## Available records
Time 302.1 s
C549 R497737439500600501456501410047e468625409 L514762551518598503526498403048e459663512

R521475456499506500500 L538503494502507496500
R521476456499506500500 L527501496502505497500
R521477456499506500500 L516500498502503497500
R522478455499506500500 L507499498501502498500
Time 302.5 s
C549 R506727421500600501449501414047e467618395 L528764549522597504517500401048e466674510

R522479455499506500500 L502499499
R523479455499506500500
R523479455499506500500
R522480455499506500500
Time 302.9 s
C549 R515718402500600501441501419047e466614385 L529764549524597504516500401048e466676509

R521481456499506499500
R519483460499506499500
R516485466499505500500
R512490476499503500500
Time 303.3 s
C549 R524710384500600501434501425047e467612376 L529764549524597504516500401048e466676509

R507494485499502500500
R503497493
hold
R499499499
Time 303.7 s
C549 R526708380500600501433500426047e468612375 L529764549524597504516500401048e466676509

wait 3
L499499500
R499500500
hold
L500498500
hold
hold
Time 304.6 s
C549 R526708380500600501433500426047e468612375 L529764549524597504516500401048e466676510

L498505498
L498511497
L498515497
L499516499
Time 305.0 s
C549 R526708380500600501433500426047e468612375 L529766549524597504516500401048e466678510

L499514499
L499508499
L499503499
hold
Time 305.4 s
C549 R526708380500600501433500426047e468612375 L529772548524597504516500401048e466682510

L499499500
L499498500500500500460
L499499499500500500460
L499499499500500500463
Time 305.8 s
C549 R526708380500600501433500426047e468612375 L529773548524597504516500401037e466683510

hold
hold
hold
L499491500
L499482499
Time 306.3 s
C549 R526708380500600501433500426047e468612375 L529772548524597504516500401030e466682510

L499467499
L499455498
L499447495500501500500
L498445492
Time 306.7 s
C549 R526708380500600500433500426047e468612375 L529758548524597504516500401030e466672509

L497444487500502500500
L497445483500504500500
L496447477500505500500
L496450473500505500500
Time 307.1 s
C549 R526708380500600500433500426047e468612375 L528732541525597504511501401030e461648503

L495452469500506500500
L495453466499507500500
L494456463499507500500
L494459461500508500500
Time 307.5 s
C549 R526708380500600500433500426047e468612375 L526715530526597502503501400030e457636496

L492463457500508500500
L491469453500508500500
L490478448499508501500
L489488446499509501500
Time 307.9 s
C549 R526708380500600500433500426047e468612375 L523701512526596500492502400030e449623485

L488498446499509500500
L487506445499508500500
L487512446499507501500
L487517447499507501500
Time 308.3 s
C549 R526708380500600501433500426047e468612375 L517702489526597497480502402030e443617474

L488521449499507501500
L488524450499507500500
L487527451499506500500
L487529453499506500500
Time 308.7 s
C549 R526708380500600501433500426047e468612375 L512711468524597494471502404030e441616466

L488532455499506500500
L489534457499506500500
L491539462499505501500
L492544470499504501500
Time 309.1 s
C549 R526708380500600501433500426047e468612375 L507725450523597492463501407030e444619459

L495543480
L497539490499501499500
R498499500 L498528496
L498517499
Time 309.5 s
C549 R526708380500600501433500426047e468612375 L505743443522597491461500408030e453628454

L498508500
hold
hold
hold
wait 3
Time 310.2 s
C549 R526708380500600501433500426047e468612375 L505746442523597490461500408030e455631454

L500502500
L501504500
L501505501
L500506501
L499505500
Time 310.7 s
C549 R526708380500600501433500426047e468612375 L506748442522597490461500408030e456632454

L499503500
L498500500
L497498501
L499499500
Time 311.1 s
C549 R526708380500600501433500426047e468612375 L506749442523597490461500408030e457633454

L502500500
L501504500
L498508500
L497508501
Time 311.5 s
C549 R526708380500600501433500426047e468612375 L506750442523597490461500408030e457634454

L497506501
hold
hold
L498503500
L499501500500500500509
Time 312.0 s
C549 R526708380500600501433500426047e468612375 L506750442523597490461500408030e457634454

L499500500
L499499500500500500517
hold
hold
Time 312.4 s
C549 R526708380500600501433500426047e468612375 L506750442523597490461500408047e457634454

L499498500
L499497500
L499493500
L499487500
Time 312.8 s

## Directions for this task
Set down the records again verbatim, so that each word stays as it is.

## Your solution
Time 302.1 s
C549 R497737439500600501456501410047e468625409 L514762551518598503526498403048e459663512

R521475456499506500500 L538503494502507496500
R521476456499506500500 L527501496502505497500
R521477456499506500500 L516500498502503497500
R522478455499506500500 L507499498501502498500
Time 302.5 s
C549 R506727421500600501449501414047e467618395 L528764549522597504517500401048e466674510

R522479455499506500500 L502499499
R523479455499506500500
R523479455499506500500
R522480455499506500500
Time 302.9 s
C549 R515718402500600501441501419047e466614385 L529764549524597504516500401048e466676509

R521481456499506499500
R519483460499506499500
R516485466499505500500
R512490476499503500500
Time 303.3 s
C549 R524710384500600501434501425047e467612376 L529764549524597504516500401048e466676509

R507494485499502500500
R503497493
hold
R499499499
Time 303.7 s
C549 R526708380500600501433500426047e468612375 L529764549524597504516500401048e466676509

wait 3
L499499500
R499500500
hold
L500498500
hold
hold
Time 304.6 s
C549 R526708380500600501433500426047e468612375 L529764549524597504516500401048e466676510

L498505498
L498511497
L498515497
L499516499
Time 305.0 s
C549 R526708380500600501433500426047e468612375 L529766549524597504516500401048e466678510

L499514499
L499508499
L499503499
hold
Time 305.4 s
C549 R526708380500600501433500426047e468612375 L529772548524597504516500401048e466682510

L499499500
L499498500500500500460
L499499499500500500460
L499499499500500500463
Time 305.8 s
C549 R526708380500600501433500426047e468612375 L529773548524597504516500401037e466683510

hold
hold
hold
L499491500
L499482499
Time 306.3 s
C549 R526708380500600501433500426047e468612375 L529772548524597504516500401030e466682510

L499467499
L499455498
L499447495500501500500
L498445492
Time 306.7 s
C549 R526708380500600500433500426047e468612375 L529758548524597504516500401030e466672509

L497444487500502500500
L497445483500504500500
L496447477500505500500
L496450473500505500500
Time 307.1 s
C549 R526708380500600500433500426047e468612375 L528732541525597504511501401030e461648503

L495452469500506500500
L495453466499507500500
L494456463499507500500
L494459461500508500500
Time 307.5 s
C549 R526708380500600500433500426047e468612375 L526715530526597502503501400030e457636496

L492463457500508500500
L491469453500508500500
L490478448499508501500
L489488446499509501500
Time 307.9 s
C549 R526708380500600500433500426047e468612375 L523701512526596500492502400030e449623485

L488498446499509500500
L487506445499508500500
L487512446499507501500
L487517447499507501500
Time 308.3 s
C549 R526708380500600501433500426047e468612375 L517702489526597497480502402030e443617474

L488521449499507501500
L488524450499507500500
L487527451499506500500
L487529453499506500500
Time 308.7 s
C549 R526708380500600501433500426047e468612375 L512711468524597494471502404030e441616466

L488532455499506500500
L489534457499506500500
L491539462499505501500
L492544470499504501500
Time 309.1 s
C549 R526708380500600501433500426047e468612375 L507725450523597492463501407030e444619459

L495543480
L497539490499501499500
R498499500 L498528496
L498517499
Time 309.5 s
C549 R526708380500600501433500426047e468612375 L505743443522597491461500408030e453628454

L498508500
hold
hold
hold
wait 3
Time 310.2 s
C549 R526708380500600501433500426047e468612375 L505746442523597490461500408030e455631454

L500502500
L501504500
L501505501
L500506501
L499505500
Time 310.7 s
C549 R526708380500600501433500426047e468612375 L506748442522597490461500408030e456632454

L499503500
L498500500
L497498501
L499499500
Time 311.1 s
C549 R526708380500600501433500426047e468612375 L506749442523597490461500408030e457633454

L502500500
L501504500
L498508500
L497508501
Time 311.5 s
C549 R526708380500600501433500426047e468612375 L506750442523597490461500408030e457634454

L497506501
hold
hold
L498503500
L499501500500500500509
Time 312.0 s
C549 R526708380500600501433500426047e468612375 L506750442523597490461500408030e457634454

L499500500
L499499500500500500517
hold
hold
Time 312.4 s
C549 R526708380500600501433500426047e468612375 L506750442523597490461500408047e457634454

L499498500
L499497500
L499493500
L499487500
Time 312.8 s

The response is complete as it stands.